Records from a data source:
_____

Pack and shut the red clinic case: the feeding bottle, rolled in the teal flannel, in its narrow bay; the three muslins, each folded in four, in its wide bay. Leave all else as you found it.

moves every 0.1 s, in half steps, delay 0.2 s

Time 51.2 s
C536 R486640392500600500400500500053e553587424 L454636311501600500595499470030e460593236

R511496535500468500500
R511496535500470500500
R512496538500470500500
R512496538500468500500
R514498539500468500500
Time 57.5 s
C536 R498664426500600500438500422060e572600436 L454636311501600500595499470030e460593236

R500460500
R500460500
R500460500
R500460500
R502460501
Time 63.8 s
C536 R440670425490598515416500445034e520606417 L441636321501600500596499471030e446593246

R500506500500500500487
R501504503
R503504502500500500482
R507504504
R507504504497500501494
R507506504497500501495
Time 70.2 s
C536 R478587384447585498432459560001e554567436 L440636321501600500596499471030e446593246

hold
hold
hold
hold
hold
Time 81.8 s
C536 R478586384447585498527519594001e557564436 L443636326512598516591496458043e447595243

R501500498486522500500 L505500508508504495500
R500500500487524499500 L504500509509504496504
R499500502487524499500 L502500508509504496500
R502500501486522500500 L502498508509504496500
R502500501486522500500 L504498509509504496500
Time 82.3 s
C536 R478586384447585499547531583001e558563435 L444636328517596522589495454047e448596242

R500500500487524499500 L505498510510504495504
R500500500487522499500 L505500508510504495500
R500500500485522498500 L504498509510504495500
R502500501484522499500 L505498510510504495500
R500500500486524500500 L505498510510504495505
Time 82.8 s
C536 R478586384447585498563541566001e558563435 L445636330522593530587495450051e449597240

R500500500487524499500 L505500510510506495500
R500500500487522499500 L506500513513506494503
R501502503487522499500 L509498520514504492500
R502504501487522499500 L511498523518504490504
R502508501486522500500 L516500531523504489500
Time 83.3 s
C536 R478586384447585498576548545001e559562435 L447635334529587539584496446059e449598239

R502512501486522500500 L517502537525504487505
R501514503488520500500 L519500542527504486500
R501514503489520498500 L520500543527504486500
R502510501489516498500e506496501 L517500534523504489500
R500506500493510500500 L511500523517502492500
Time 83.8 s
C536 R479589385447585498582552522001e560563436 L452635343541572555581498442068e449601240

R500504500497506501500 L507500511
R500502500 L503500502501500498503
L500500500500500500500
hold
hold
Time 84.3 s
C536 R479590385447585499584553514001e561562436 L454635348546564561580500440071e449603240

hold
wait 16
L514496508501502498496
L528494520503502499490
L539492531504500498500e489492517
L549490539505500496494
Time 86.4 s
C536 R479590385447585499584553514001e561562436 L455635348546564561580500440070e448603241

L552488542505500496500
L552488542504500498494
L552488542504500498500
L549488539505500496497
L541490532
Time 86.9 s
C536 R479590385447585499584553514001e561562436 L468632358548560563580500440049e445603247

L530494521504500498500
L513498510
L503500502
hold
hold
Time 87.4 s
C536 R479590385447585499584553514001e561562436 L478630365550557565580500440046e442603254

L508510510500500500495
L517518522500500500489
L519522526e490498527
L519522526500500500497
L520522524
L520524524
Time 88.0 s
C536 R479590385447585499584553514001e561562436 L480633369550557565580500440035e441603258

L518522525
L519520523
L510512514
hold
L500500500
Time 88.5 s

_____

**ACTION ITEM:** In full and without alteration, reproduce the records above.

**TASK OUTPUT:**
Pack and shut the red clinic case: the feeding bottle, rolled in the teal flannel, in its narrow bay; the three muslins, each folded in four, in its wide bay. Leave all else as you found it.

moves every 0.1 s, in half steps, delay 0.2 s

Time 51.2 s
C536 R486640392500600500400500500053e553587424 L454636311501600500595499470030e460593236

R511496535500468500500
R511496535500470500500
R512496538500470500500
R512496538500468500500
R514498539500468500500
Time 57.5 s
C536 R498664426500600500438500422060e572600436 L454636311501600500595499470030e460593236

R500460500
R500460500
R500460500
R500460500
R502460501
Time 63.8 s
C536 R440670425490598515416500445034e520606417 L441636321501600500596499471030e446593246

R500506500500500500487
R501504503
R503504502500500500482
R507504504
R507504504497500501494
R507506504497500501495
Time 70.2 s
C536 R478587384447585498432459560001e554567436 L440636321501600500596499471030e446593246

hold
hold
hold
hold
hold
Time 81.8 s
C536 R478586384447585498527519594001e557564436 L443636326512598516591496458043e447595243

R501500498486522500500 L505500508508504495500
R500500500487524499500 L504500509509504496504
R499500502487524499500 L502500508509504496500
R502500501486522500500 L502498508509504496500
R502500501486522500500 L504498509509504496500
Time 82.3 s
C536 R478586384447585499547531583001e558563435 L444636328517596522589495454047e448596242

R500500500487524499500 L505498510510504495504
R500500500487522499500 L505500508510504495500
R500500500485522498500 L504498509510504495500
R502500501484522499500 L505498510510504495500
R500500500486524500500 L505498510510504495505
Time 82.8 s
C536 R478586384447585498563541566001e558563435 L445636330522593530587495450051e449597240

R500500500487524499500 L505500510510506495500
R500500500487522499500 L506500513513506494503
R501502503487522499500 L509498520514504492500
R502504501487522499500 L511498523518504490504
R502508501486522500500 L516500531523504489500
Time 83.3 s
C536 R478586384447585498576548545001e559562435 L447635334529587539584496446059e449598239

R502512501486522500500 L517502537525504487505
R501514503488520500500 L519500542527504486500
R501514503489520498500 L520500543527504486500
R502510501489516498500e506496501 L517500534523504489500
R500506500493510500500 L511500523517502492500
Time 83.8 s
C536 R479589385447585498582552522001e560563436 L452635343541572555581498442068e449601240

R500504500497506501500 L507500511
R500502500 L503500502501500498503
L500500500500500500500
hold
hold
Time 84.3 s
C536 R479590385447585499584553514001e561562436 L454635348546564561580500440071e449603240

hold
wait 16
L514496508501502498496
L528494520503502499490
L539492531504500498500e489492517
L549490539505500496494
Time 86.4 s
C536 R479590385447585499584553514001e561562436 L455635348546564561580500440070e448603241

L552488542505500496500
L552488542504500498494
L552488542504500498500
L549488539505500496497
L541490532
Time 86.9 s
C536 R479590385447585499584553514001e561562436 L468632358548560563580500440049e445603247

L530494521504500498500
L513498510
L503500502
hold
hold
Time 87.4 s
C536 R479590385447585499584553514001e561562436 L478630365550557565580500440046e442603254

L508510510500500500495
L517518522500500500489
L519522526e490498527
L519522526500500500497
L520522524
L520524524
Time 88.0 s
C536 R479590385447585499584553514001e561562436 L480633369550557565580500440035e441603258

L518522525
L519520523
L510512514
hold
L500500500
Time 88.5 s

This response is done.